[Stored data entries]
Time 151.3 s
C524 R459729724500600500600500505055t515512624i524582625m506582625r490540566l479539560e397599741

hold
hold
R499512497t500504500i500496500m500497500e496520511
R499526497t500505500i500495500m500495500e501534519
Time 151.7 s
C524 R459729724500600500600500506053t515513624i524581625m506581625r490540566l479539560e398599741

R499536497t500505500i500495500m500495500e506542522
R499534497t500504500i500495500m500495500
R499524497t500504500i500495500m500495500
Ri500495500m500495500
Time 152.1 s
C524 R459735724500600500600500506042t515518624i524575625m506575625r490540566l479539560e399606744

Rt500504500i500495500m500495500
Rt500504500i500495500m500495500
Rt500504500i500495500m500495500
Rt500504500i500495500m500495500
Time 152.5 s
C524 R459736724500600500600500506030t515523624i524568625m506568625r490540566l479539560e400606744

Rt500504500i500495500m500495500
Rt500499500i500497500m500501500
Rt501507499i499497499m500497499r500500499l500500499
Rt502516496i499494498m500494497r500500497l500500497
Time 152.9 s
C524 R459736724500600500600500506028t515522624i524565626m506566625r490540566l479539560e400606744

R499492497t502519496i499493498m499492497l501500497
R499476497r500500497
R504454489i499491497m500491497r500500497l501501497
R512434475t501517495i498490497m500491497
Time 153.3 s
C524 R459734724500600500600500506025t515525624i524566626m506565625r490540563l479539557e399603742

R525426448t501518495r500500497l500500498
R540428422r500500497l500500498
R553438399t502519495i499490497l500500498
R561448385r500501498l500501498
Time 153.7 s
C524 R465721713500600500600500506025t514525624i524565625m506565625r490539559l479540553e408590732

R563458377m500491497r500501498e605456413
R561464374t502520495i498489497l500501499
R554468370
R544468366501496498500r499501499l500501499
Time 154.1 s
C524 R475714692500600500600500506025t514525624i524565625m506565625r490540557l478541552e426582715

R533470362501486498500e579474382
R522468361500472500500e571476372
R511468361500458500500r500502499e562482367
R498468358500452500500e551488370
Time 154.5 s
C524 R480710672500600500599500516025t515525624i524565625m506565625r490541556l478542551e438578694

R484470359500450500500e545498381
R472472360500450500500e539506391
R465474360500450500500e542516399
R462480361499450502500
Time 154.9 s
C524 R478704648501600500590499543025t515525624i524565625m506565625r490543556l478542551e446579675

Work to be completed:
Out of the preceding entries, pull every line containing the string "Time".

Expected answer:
Time 151.3 s
Time 151.7 s
Time 152.1 s
Time 152.5 s
Time 152.9 s
Time 153.3 s
Time 153.7 s
Time 154.1 s
Time 154.5 s
Time 154.9 s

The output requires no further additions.